Tuesday 22 January 2013

QViewer QlikView Debugging Trick

Dmitry, who developed QViewer, posted a great little trick for seeing the contents of a resident table whilst debugging your script in QlikView. You can view his original post here but I thought I'd give you a quick step-by-step of how to make it work.

The first thing you need to do is to download and install QViewer if you haven't already. If you don't know what QViewer is, check out my earlier review post. You an download it from the EasyQlik.com website and best of all there is a free version. The only limitation is that it will load only the first 10,000 rows from the QVD file. This is normally more than enough for most applications and especially when debugging. If you use QViewer a lot then the full version removes this limitation for $45 (USD) (and will also help to encourage Dmitry to continue his great work no doubt).

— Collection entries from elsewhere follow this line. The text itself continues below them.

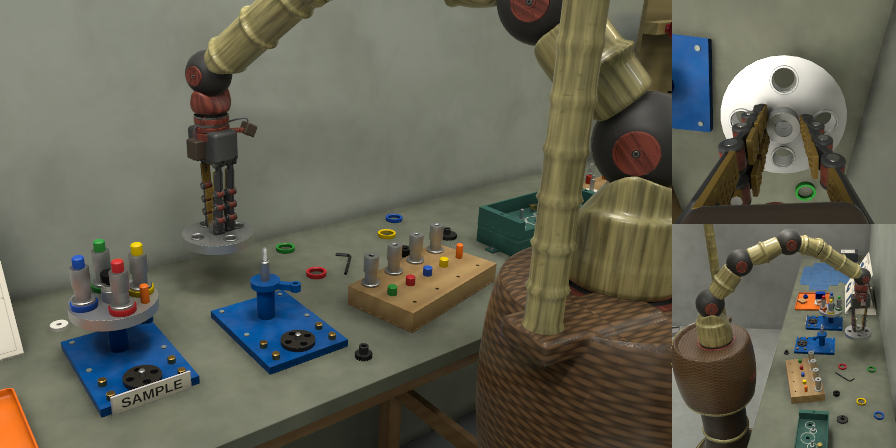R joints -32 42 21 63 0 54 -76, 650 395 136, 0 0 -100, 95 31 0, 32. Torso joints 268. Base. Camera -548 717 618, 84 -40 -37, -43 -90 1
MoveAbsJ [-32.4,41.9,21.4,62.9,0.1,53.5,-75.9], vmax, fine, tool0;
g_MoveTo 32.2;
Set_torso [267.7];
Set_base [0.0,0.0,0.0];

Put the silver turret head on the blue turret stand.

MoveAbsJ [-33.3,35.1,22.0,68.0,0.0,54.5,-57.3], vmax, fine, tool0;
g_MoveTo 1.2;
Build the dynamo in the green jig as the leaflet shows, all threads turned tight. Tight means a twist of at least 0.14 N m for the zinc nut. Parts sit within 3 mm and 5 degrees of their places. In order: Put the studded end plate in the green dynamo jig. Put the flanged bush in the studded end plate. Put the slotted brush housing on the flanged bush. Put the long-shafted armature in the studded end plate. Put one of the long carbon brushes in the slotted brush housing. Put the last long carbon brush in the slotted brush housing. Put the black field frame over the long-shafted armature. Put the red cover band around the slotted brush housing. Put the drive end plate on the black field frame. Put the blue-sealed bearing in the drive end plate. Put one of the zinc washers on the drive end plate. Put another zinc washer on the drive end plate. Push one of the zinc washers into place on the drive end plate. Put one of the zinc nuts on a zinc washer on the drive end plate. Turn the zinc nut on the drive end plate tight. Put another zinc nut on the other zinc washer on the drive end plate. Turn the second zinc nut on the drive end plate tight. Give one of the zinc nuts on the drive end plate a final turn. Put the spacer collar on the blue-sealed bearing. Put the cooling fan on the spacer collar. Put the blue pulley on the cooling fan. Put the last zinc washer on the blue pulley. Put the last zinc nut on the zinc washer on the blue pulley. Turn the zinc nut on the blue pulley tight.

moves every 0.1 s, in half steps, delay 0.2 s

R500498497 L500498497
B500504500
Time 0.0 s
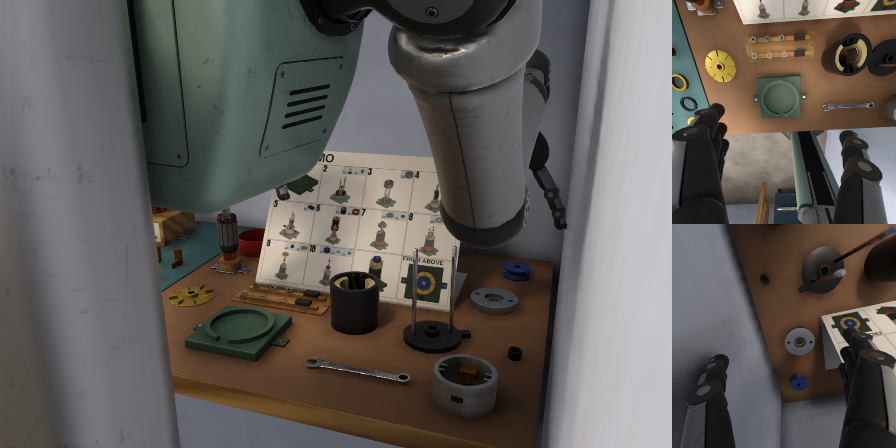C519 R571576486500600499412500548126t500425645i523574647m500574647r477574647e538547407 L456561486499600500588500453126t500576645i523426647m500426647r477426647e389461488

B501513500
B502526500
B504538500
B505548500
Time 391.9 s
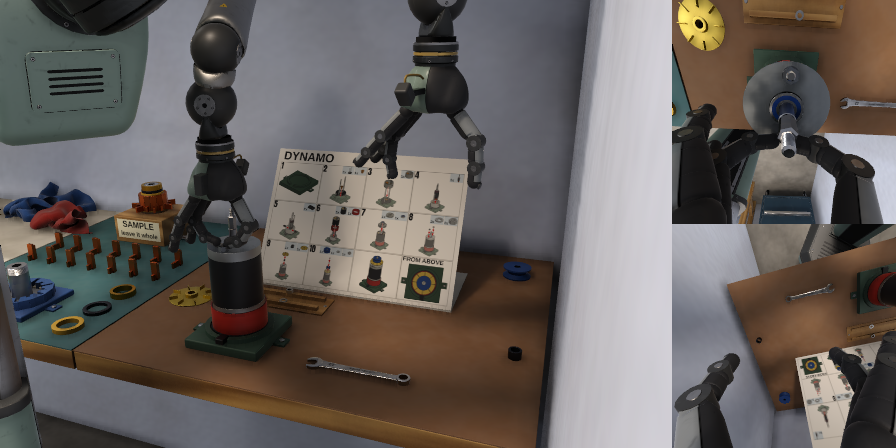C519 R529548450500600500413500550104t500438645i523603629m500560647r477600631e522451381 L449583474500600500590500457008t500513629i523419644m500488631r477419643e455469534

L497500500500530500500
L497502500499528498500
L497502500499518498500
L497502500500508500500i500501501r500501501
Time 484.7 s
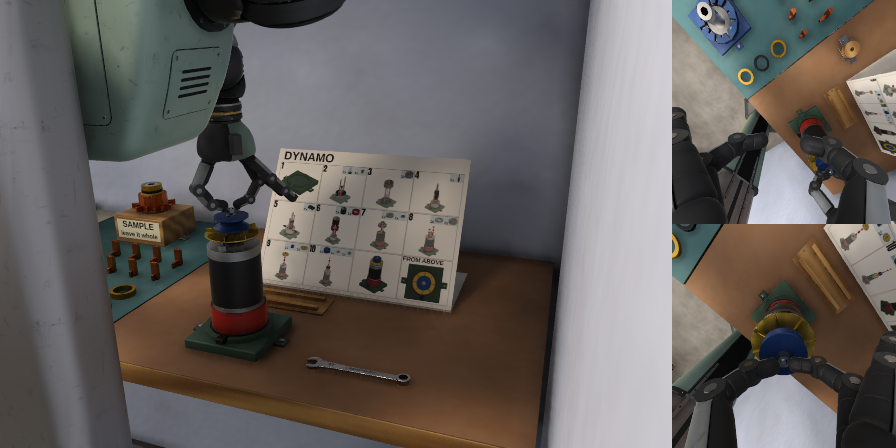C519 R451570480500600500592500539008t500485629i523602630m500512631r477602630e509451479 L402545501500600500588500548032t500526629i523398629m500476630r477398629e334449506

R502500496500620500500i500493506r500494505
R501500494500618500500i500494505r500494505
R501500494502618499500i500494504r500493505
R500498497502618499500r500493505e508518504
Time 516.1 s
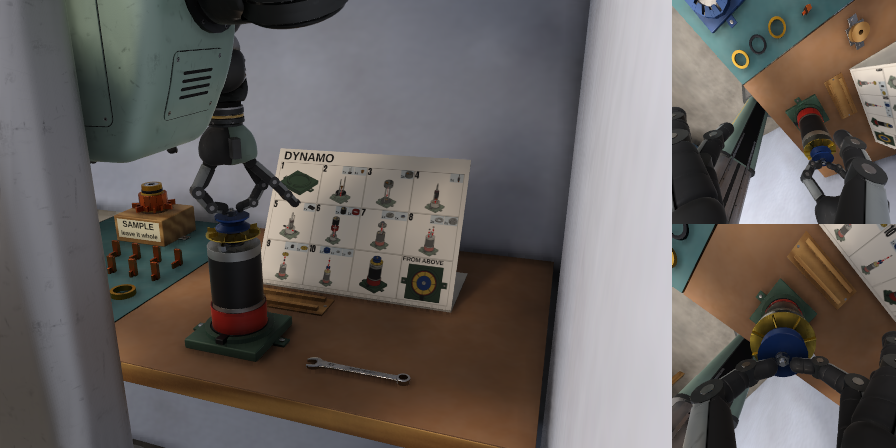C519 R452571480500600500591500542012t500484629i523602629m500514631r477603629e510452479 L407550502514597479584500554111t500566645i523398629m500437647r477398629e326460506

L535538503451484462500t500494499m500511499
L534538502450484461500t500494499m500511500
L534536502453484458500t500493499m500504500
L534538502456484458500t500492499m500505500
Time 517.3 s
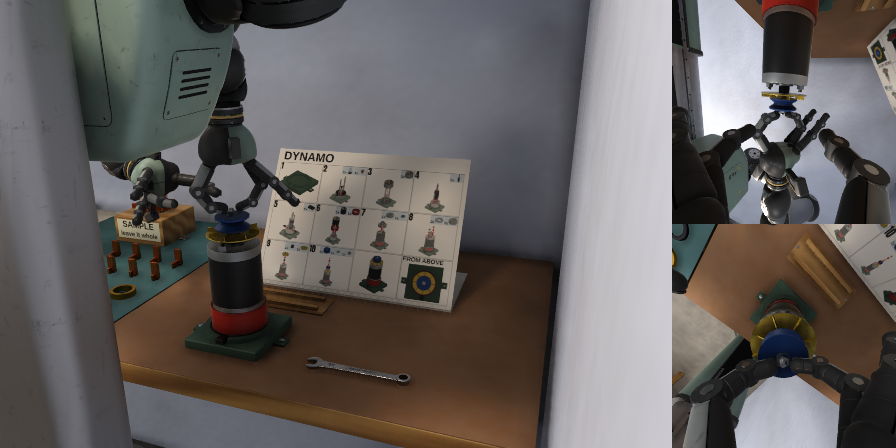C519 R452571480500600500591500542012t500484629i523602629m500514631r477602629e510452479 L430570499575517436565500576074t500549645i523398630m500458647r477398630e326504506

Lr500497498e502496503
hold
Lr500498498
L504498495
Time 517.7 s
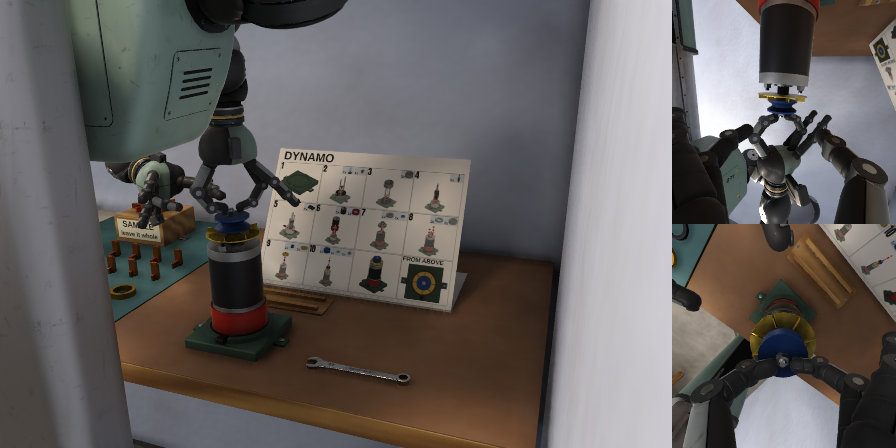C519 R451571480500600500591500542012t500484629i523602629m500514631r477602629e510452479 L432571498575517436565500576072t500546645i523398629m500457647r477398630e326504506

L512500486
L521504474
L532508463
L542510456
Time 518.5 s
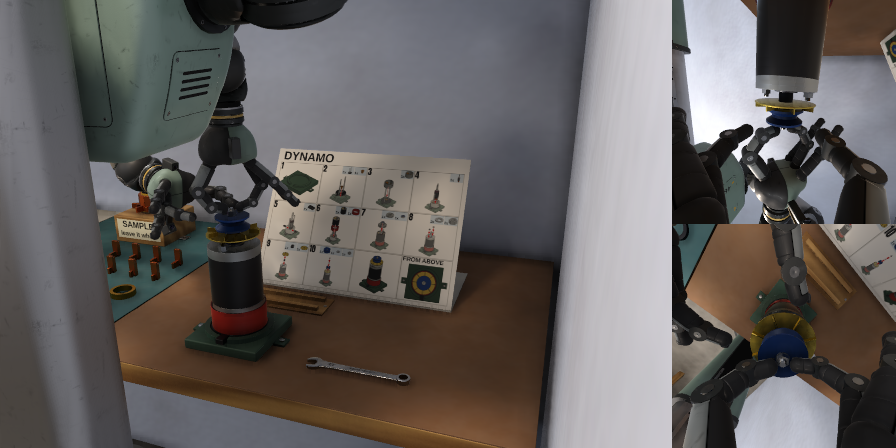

You will be calling QViewer from within your QlikView script and so you need to change the privileges of your QlikView script to allow it to execute external programs. By default this is prohibited. In the QlikView Script Editor, select the Settings tab at the bottom left and ensure the "Can Execute External Programs" check box is ticked.




Next we need to add the small subroutine below towards the start of your script:

SUB Inspect (TableName)
    LET LocalAppDataPath = GetRegistryString('HKEY_CURRENT_USER\Software\Microsoft\Windows\CurrentVersion\Explorer\Shell Folders', 'Local AppData');
    LET QViewerPath = '$(LocalAppDataPath)\EasyQlik\QViewer\QViewer.exe';
    STORE $(TableName) INTO [$(QvWorkPath)\~$(TableName).qvd] (qvd);
    EXECUTE "$(QViewerPath)" "$(QvWorkPath)\~$(TableName).qvd";
    EXECUTE cmd /c del "$(QvWorkPath)\~$(TableName).qvd";
    LET QViewerPath = null();
    LET TableName = null();
END SUB


This subroutine is slightly different to the one Dmitry posted but the principle is the same, I have tweaked it slightly to make it work for most people so you can simply copy and paste the above subroutine into your script. If you didn't install QViewer into the default path you can change the QViewerPath variable to point to the path you installed it to.

That's all the set up done. We can now use the subroutine and QViewer to inspect the contents of tables during the script run. To do this we need to add the following line after the table we want to inspect has been loaded:

CALL Inspect('Transactions')

QlikView will store the passed table (in this example 'Transactions') into a temporary QVD file. It will then call QViewer to open the QVD file for you to view it's contents.



QlikView will automatically pause the script whilst QViewer is open and as soon as it is closed QViewer, the temporary QVD file will be deleted and QlikView will continue with the rest of the script.

A great little trick for checking the structure and contents of resident tables when debugging your scripts.